Dr. Daniel George: So first off, the biopsy. You know, that's what we do in almost every solid tumor when you have metastatic disease. Prostate cancer mets, what do we do? We biopsy the prostate. We confirm the Gleason score. I think we're going to want to do that, we want to know, we're going to core biopsy. We want to be able to do genetic profiling, we want to be able to see if there're sarcomatoid elements. We're going to want a good tissue sample in these patients, and we can do it. It's not ... The risks of bleeding and everything, I think, are overblown. We can absolutely biopsy these patients.
Dr. Charles Ryan: But this bias against doing a percutaneous biopsy in kidney cancers is like 30 years old.

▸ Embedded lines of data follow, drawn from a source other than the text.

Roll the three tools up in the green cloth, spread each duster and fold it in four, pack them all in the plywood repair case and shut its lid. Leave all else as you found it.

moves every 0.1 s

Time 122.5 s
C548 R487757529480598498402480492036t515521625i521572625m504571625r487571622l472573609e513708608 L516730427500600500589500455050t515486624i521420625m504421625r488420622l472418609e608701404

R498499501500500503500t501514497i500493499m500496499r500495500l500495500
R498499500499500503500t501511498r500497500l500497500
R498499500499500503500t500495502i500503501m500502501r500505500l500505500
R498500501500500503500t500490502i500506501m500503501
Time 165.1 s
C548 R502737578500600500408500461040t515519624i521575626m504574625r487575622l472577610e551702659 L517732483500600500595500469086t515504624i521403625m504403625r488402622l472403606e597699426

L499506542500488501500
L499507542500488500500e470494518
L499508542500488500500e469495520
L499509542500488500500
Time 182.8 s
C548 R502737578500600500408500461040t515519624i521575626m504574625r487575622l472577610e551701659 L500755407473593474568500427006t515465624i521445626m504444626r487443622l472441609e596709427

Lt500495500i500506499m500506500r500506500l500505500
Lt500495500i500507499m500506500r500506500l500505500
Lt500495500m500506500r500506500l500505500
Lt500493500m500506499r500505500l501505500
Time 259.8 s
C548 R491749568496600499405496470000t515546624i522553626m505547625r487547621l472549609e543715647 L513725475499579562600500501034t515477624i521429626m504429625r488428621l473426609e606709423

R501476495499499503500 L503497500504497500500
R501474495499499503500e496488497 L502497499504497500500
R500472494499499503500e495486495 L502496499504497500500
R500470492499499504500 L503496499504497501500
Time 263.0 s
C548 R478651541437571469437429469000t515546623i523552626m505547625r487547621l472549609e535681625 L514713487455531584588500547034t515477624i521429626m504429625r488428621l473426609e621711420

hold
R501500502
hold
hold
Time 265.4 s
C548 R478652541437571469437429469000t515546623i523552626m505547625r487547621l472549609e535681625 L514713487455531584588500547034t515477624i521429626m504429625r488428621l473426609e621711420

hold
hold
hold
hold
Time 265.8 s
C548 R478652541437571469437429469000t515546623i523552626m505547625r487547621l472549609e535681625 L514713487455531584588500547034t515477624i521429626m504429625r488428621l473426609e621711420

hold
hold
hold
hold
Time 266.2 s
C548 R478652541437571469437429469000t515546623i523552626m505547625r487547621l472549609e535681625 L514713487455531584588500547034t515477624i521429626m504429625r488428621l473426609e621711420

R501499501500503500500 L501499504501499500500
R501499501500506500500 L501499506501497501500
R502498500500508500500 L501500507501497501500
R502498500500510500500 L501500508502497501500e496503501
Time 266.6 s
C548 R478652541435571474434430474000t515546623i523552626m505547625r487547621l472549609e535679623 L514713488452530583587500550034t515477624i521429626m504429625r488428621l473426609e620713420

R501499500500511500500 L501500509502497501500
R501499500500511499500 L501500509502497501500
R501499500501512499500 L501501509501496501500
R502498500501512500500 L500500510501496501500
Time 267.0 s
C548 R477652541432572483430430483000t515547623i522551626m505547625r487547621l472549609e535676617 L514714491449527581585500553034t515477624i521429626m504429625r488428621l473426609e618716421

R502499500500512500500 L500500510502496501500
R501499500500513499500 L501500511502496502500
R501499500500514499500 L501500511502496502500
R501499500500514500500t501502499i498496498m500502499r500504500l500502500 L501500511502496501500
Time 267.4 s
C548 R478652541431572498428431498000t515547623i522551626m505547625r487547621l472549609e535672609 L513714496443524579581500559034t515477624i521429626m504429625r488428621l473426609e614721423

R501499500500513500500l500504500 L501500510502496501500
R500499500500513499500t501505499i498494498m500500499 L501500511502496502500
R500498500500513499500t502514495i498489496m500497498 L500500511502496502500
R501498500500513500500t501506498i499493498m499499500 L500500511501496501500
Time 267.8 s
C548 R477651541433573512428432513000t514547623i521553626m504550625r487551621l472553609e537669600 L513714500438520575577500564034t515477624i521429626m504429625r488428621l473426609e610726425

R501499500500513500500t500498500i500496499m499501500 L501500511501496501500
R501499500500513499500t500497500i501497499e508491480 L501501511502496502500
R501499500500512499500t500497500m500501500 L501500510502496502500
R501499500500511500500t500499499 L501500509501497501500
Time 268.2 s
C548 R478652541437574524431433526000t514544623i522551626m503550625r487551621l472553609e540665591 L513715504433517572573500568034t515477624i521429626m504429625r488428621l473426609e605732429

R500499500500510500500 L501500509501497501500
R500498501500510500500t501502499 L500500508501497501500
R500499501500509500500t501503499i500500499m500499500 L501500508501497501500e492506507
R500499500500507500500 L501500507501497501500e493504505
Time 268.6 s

Dr. Daniel George: And it's mostly because we're going to take the kidney out anyway. But if we're not going to start there, we can start with a biopsy. I think the second point that you bring up is the headline. I don't think the headline is 'surgery not needed'. I think the headline is, you know what, it's a multidisciplinary approach. There's a lot of solid tumors where we start with systemic therapy: head and neck cancers, esophageal cancers, or whatnot, anal cancers. We can start with systemic therapies, and then we can consolidate with surgery, and it may actually make for an easier surgery in some circumstances.
And then I think the third question here is really how do you extend this, as you said, into other settings? Right now we have to go with what the data tells us. What the data tells us is that with VegF TKI, sunitinib, we can do that. I think it's really worth doing future studies around surgery with the timing of immunotherapy. I think we can learn a lot from that. In fact, there is, right now, an adjuvant study that's under-accruing, that needs to accrue, would love to have a multidisciplinary approach to this approach, where we would give in stage II and stage III kidney tumors pre-operative nivolumab followed by surgery followed by more nivolumab. This is the Prosper RCC study, and we really need collective group help on this in the US. If the French can do this, we can do it, and I think this is our opportunity to learn more about immunotherapy in kidney cancer.
Dr. Charles Ryan: Yeah, good, great. Really exciting ASCO for you and Duke. It's always a pleasure talking to you, Dan.
Dr. Daniel George: My pleasure, too. Thanks, Chuck.